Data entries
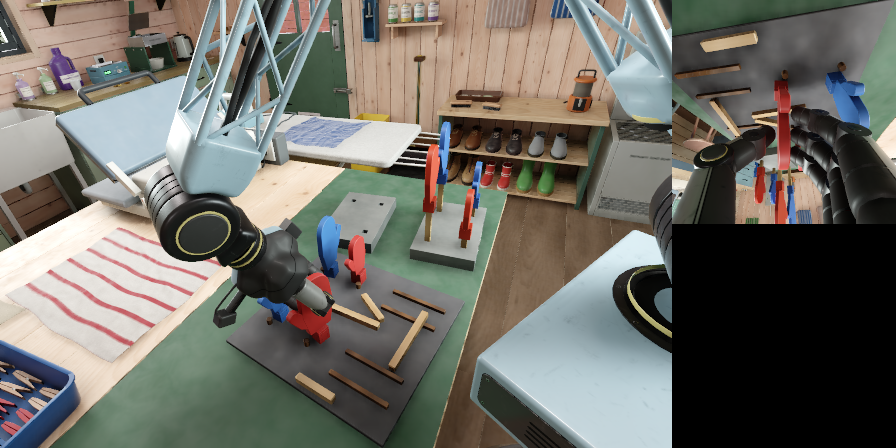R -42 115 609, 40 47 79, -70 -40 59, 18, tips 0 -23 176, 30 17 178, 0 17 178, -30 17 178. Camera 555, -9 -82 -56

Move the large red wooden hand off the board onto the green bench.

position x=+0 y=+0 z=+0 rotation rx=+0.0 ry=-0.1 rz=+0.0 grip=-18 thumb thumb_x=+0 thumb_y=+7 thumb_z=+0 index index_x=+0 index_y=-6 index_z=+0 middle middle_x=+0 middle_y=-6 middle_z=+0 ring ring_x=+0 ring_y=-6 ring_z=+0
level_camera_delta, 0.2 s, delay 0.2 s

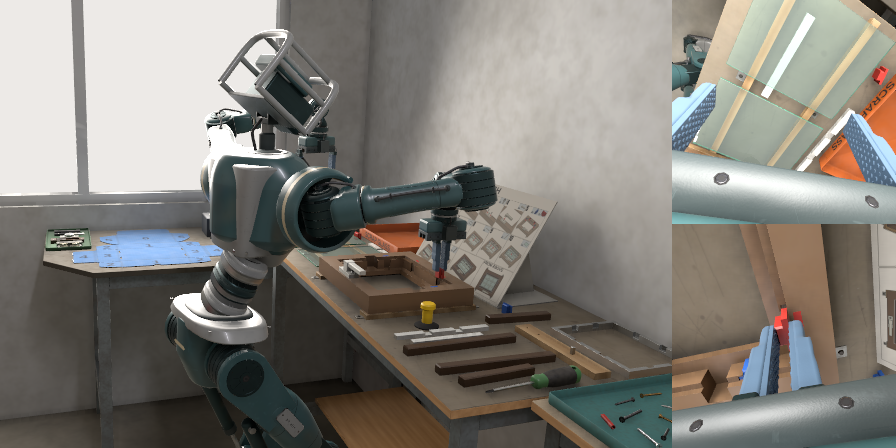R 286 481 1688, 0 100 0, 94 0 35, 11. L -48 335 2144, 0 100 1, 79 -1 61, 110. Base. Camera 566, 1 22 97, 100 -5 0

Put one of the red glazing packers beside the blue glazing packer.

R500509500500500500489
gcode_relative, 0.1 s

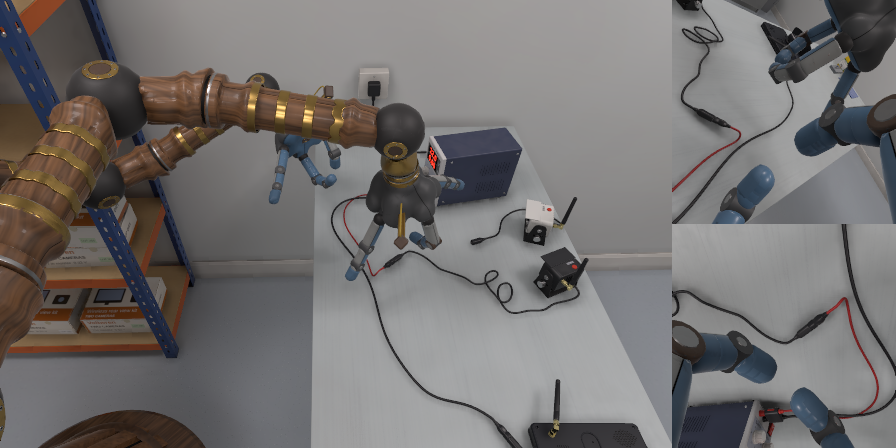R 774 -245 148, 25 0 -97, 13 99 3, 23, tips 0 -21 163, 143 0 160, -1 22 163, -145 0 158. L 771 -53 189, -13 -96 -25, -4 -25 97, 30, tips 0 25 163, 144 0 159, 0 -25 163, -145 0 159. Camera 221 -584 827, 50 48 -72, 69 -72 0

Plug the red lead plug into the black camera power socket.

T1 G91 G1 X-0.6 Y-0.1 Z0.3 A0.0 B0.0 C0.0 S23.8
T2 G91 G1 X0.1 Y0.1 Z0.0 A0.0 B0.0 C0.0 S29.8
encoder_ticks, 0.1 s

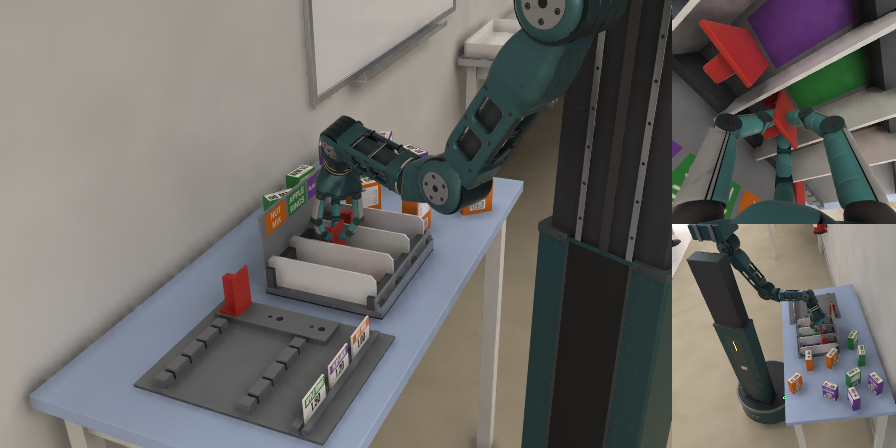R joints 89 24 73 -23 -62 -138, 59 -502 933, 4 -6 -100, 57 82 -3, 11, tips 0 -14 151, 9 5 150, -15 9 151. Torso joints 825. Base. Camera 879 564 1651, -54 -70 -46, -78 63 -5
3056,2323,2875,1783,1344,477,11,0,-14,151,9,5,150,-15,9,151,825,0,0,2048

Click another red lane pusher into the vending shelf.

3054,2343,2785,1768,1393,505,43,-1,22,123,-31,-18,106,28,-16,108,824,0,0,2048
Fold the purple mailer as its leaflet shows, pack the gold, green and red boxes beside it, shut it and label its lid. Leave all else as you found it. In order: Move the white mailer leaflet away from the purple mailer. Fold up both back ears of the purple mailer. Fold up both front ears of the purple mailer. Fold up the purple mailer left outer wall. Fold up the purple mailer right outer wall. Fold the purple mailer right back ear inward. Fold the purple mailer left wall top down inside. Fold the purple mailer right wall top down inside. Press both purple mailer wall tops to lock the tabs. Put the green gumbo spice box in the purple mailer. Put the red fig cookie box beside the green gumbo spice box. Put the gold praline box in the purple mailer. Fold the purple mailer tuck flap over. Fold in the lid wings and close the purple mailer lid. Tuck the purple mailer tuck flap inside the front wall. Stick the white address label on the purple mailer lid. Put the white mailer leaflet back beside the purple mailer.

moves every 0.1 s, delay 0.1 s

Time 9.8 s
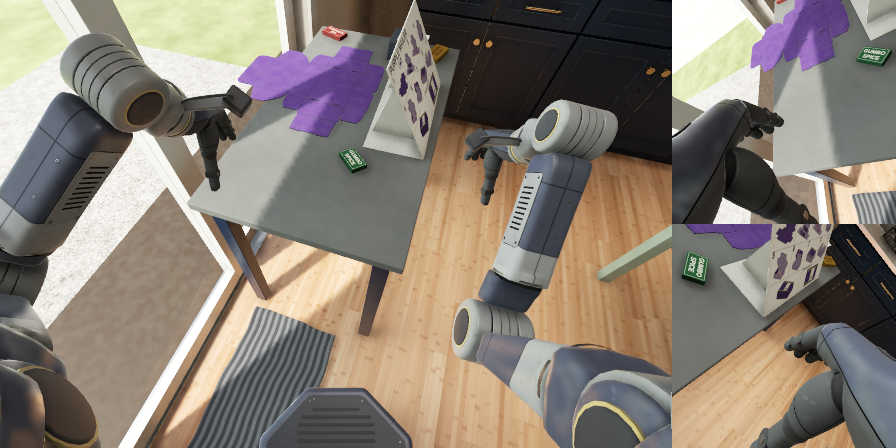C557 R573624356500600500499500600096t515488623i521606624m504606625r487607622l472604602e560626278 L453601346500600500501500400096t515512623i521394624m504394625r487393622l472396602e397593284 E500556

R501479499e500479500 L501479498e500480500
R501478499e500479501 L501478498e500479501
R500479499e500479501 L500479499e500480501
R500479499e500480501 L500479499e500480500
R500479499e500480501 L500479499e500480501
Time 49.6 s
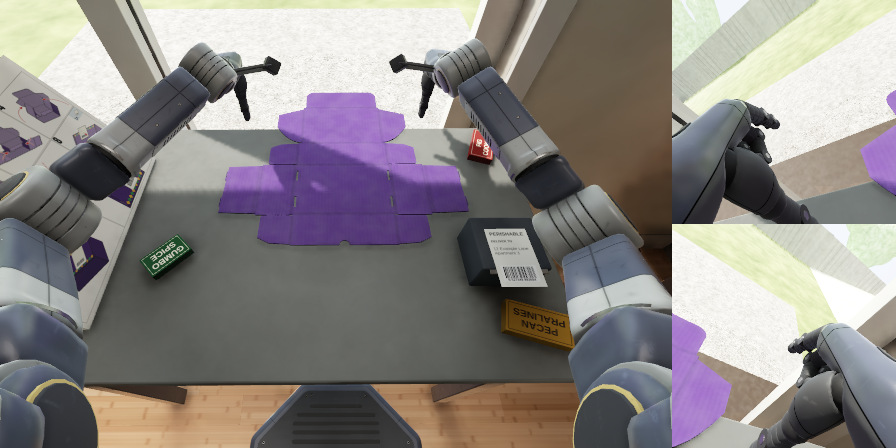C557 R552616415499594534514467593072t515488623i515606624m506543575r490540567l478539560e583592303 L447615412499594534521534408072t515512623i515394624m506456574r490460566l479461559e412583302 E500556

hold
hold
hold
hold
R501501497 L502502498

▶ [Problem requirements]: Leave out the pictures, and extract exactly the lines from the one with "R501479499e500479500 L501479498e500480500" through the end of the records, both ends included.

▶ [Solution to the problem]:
R501479499e500479500 L501479498e500480500
R501478499e500479501 L501478498e500479501
R500479499e500479501 L500479499e500480501
R500479499e500480501 L500479499e500480500
R500479499e500480501 L500479499e500480501
Time 49.6 s
C557 R552616415499594534514467593072t515488623i515606624m506543575r490540567l478539560e583592303 L447615412499594534521534408072t515512623i515394624m506456574r490460566l479461559e412583302 E500556

hold
hold
hold
hold
R501501497 L502502498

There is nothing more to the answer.